ESPN Loses Another 2M Subscribers in Fiscal 2018

Hank Williams Jr returning to ESPN Monday Night Football

ESPN has been having a tough time figuring out what it wants to be.  Having injected leftwing politics and political correctness into its lineup, many sports fans on both sides of the political aisle were disgusted.  ESPN’s ratings declined and suffered some self-inflicted bleeding over, among other things, the NFL kneeling controversy.

Attempting to stem the bleeding, ESPN brought in a new president and slashed jobs and salaries.  But ESPN lost an additional two million subscribers in 2018; this brings their total loss of subscribers to almost 12 million since 2013 and 15 million since 2011.

The Hill reports:

ESPN lost 2 million subscribers in the past 12 months, according to an annual earning report released by Disney, the sports network’s parent company.. . . . Subscriptions account for more than 60 percent of ESPN’s revenue.Overall, ESPN is responsible for almost 30 percent of Disney’s value, according to a 2017 Forbes report. Overall, according to the financial magazine, ESPN has lost nearly 12 million subscribers since the end of 2013, dropping from approximately 98 million to 86 million.

Much of the subscription loss is due to the national cord-cutting trend, but even with that in the mix, ESPN’s losses are further complicated by its heavy (and necessary) investment in sports rights.

Outkick the Coverage‘s Clay Travis reports:

Now every cable and satellite channel is losing subscribers . . . but the impact disproportionately impacts ESPN for two reasons: 1. the network makes far more in revenue off the cable bundle than any other channel so it stands to lose, by far, the most off the collapsing business model and 2. the network has guaranteed tens of billions in sports rights fee payments over the next decade and more to sports leagues.Where does that money in guaranteed payments come from?You and me who are paying our cable and satellite bills.So unlike, for instance, CNN, which can simply cut back on costs for programming in the event revenues aren’t meeting projections, ESPN purchased much of its sports rights years ago before the full impact of cord cutting had become apparent to their executives. (The Wall Street Journal referred to these ESPN executives, who denied the impact of cord cutting, as “flat earthers” in a recent article).

The article continues with some interesting information about ESPN’s deals with the NBA, NFL/Monday Night Football, and etc., so check it out if you are interested.

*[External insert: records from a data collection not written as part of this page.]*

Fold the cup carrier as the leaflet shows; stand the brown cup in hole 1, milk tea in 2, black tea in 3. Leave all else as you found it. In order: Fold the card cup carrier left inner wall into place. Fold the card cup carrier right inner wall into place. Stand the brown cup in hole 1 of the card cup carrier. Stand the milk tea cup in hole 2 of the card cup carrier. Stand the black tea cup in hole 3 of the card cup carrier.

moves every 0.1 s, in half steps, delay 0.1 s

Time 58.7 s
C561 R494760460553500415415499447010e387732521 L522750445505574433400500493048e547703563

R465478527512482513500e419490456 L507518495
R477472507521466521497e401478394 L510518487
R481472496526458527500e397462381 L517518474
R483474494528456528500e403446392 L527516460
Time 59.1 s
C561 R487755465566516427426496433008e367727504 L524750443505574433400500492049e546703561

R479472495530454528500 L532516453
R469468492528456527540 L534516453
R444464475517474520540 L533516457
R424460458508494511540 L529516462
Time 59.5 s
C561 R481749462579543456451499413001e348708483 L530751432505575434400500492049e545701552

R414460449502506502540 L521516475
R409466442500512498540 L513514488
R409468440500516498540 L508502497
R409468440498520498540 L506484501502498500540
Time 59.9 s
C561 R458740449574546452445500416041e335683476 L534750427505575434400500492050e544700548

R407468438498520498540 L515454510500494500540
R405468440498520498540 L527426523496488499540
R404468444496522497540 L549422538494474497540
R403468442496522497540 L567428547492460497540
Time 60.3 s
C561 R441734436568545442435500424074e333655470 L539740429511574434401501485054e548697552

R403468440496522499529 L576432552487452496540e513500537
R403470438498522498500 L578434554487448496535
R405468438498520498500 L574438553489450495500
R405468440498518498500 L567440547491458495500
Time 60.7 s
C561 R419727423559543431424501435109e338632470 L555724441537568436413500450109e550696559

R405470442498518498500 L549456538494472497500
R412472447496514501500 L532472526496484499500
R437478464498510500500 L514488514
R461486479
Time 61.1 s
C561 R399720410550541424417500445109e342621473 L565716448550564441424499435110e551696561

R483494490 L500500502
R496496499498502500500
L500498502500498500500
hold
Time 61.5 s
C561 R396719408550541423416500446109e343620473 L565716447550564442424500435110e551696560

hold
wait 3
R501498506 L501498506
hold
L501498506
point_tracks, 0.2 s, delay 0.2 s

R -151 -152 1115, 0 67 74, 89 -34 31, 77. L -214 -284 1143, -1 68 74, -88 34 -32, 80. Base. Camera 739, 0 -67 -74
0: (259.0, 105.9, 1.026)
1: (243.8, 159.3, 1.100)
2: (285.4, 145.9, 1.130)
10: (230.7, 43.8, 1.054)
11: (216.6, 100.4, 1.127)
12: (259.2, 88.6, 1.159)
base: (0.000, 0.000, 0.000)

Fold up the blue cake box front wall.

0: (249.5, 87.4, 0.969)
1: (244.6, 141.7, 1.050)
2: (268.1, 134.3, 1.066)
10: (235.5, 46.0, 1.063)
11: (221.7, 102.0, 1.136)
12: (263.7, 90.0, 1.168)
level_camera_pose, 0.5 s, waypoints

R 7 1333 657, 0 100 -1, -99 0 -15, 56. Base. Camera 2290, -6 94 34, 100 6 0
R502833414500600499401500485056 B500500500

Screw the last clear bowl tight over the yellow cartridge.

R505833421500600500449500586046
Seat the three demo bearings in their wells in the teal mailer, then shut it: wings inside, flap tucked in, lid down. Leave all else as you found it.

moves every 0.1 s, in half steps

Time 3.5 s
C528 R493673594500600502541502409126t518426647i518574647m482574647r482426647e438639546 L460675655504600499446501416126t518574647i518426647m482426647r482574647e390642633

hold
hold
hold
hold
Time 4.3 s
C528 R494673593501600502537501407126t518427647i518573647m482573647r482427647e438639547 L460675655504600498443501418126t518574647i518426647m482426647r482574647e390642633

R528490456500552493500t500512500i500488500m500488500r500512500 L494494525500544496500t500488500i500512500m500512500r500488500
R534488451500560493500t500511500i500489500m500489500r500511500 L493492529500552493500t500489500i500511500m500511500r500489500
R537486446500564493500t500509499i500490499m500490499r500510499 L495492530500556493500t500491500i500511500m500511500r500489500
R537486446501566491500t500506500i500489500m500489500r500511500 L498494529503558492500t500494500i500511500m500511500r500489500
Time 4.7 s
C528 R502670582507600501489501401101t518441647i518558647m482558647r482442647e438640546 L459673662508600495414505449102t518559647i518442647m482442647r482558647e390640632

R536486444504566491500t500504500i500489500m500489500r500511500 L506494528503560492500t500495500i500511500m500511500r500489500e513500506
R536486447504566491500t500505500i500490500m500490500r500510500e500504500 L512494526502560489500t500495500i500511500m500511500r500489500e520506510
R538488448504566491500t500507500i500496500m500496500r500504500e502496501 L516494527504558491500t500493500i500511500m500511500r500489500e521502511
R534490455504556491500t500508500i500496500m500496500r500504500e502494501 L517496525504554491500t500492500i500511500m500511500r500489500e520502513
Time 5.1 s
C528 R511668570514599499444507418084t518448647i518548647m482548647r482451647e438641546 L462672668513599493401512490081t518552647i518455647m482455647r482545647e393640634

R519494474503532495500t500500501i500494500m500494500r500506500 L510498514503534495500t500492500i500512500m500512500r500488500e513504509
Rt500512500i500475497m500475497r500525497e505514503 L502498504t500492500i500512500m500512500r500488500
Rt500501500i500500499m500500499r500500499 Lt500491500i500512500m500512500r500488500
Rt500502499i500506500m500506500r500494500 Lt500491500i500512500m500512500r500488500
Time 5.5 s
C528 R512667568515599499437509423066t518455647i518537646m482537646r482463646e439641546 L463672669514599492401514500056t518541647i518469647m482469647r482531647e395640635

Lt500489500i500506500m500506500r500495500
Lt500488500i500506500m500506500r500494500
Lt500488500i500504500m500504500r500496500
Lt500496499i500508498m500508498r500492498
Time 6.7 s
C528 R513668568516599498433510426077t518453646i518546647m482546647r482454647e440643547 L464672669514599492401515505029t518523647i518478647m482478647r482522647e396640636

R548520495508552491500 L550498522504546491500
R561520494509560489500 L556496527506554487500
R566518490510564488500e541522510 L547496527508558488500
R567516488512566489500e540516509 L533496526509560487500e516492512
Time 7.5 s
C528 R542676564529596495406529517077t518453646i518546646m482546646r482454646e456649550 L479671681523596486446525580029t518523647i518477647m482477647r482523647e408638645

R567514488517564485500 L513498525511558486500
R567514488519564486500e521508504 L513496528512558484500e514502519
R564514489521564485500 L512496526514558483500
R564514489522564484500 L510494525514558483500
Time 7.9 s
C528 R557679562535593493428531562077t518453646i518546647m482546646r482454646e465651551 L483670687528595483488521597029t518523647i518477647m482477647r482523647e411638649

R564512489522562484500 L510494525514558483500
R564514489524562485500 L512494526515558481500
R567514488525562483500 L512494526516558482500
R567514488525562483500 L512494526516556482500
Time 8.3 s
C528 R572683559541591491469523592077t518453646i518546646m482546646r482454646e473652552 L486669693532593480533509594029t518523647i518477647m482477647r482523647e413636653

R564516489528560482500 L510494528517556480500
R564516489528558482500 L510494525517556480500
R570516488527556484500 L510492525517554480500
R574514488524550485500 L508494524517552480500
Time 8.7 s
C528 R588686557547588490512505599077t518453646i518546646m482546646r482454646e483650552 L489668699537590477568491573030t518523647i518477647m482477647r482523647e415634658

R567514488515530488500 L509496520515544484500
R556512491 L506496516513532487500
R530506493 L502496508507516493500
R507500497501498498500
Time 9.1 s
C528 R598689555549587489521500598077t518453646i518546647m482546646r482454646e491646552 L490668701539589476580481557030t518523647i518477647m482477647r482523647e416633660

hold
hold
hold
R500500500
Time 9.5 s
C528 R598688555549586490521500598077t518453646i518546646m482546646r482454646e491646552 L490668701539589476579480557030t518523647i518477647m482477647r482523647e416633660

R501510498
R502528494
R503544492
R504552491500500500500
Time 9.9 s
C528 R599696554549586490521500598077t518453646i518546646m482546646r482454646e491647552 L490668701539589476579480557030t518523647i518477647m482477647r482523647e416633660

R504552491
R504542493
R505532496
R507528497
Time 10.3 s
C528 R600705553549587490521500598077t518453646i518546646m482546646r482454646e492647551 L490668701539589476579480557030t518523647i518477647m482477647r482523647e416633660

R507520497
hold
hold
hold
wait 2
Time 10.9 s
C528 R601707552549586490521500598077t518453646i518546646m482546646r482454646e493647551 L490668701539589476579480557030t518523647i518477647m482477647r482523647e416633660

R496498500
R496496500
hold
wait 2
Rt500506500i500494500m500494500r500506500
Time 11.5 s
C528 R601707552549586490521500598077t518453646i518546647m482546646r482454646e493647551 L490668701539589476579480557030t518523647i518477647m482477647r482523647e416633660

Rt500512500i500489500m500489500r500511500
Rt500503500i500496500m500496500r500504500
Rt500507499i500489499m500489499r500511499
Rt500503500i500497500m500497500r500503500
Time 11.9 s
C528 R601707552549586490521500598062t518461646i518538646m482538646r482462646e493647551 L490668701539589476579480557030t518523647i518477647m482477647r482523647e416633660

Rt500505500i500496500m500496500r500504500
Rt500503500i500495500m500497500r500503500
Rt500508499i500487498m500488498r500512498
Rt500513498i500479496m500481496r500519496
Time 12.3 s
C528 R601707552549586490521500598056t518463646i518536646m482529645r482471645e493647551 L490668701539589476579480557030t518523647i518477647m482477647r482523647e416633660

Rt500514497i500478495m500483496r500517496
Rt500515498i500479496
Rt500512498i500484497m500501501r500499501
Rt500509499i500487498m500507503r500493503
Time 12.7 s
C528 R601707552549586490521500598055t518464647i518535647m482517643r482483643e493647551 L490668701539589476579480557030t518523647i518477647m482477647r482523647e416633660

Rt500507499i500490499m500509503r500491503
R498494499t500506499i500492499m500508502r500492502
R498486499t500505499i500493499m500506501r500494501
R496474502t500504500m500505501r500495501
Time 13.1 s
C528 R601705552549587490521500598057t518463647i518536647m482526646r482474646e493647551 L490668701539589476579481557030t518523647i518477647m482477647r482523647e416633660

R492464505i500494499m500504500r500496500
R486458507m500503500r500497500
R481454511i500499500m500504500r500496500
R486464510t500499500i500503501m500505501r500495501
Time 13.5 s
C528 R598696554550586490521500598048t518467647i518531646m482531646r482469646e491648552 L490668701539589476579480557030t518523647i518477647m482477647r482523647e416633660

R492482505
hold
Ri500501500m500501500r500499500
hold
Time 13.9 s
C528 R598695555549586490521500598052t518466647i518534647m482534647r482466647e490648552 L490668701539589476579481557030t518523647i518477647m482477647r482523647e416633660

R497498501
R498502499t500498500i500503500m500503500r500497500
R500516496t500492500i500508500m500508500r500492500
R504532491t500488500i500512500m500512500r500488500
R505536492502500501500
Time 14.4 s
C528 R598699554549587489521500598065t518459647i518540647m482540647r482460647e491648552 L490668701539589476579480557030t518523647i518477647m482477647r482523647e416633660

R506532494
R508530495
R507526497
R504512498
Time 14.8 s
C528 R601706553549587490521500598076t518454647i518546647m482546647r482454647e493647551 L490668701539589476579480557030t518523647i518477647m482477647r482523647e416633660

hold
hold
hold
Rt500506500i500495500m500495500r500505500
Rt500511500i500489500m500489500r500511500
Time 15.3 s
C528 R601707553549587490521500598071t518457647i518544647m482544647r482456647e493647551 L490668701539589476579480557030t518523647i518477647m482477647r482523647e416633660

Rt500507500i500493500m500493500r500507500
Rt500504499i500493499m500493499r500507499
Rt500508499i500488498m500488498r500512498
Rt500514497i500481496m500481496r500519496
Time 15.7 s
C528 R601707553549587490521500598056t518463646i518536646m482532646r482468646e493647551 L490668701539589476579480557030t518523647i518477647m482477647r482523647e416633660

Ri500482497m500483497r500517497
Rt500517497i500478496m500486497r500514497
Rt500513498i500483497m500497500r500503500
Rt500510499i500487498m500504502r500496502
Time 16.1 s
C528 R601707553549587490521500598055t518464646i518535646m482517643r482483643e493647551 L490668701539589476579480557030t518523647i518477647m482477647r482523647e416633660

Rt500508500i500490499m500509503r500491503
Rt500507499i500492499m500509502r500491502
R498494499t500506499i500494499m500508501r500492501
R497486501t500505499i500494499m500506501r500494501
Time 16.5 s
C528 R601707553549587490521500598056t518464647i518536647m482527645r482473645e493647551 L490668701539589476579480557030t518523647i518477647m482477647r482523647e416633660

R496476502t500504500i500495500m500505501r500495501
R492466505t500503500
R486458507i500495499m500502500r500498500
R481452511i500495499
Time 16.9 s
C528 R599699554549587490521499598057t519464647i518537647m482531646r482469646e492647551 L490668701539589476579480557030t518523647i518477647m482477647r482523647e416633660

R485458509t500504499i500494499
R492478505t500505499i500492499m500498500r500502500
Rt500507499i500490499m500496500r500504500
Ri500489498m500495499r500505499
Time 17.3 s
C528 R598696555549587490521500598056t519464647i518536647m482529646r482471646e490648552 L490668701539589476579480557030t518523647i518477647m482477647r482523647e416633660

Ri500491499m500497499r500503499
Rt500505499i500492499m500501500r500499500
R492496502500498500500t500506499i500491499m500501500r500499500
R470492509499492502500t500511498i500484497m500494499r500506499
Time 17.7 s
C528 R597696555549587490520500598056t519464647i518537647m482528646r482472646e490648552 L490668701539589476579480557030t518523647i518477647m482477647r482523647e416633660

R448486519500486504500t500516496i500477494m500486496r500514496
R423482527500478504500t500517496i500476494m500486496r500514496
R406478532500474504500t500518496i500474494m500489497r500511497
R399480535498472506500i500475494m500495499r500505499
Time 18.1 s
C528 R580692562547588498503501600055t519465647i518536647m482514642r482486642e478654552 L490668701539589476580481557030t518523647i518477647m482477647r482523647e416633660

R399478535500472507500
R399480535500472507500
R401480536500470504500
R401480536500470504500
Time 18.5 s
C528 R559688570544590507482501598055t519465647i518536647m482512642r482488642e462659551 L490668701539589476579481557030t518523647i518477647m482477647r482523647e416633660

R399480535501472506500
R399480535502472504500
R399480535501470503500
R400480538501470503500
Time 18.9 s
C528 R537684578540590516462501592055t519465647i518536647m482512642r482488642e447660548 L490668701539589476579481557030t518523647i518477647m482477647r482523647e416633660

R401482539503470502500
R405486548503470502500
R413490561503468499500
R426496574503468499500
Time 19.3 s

Travis does posit an interesting take on ESPN’s leftward lunge into politics: the sports network “went so aggressively left wing political” out of “desperation, a cry for relevance in a media market where that relevance was rapidly collapsing.”

For over a generation ESPN had the best business in media history as it built up 100 million cable and satellite subscribers, but now that business is rapidly unraveling, we are going to watch the collapse of ESPN over this current generation.Remember, ESPN owes almost all of its audience to its purchase of sports rights. What is the company left with absent those sports rights?. . . .  This business challenge, by the way, is why I believe ESPN went so aggressively left wing political. It was desperation, a cry for relevance in a media market where that relevance was rapidly collapsing. I think ESPN executives put pressure on TV execs to increase ratings and the gambit was, let’s go political.That, clearly, was a disaster that instead of rescuing the company actually accelerated ESPN’s own obsolescence.To his credit ESPN president Jimmy Pitaro, at the direction of Bob Iger, has repudiated that programming decision and it has led to the departure of Jemele Hill, Kate Fagan, and other left wingers at the network. Now I think ESPN is hunkering down and focusing everything they have on sports.This was reflected, interestingly, earlier this week when Fagan said she was leaving ESPN because she no longer believed ESPN had an interest in covering the intersection of LGBT and sports in the way she hoped they might. It’s a sign of how lost ESPN’s priorities had become that they were covering the intersection of sports and anything. How about instead of worrying about covering things that intersect with sports, you just cover sports?Pitaro and Iger’s new idea, which I think is probably a smart one, is the best way to forestall your decline is to go hard after your base — ESPN is promoting those who love sports the most and kicking politics to the curb. It’s the strategy, honestly, they should have gone to four years ago.

ESPN’s streaming service ESPN+ was launched earlier this year, and in its first five months boasted one million paid subscribers, but as Travis notes, “Even assuming all of those million subscribers are paying $4.99 every month that’s just $60 million a year in revenue, or about what ESPN pays to air one single half of Monday Night Football on ESPN this year.”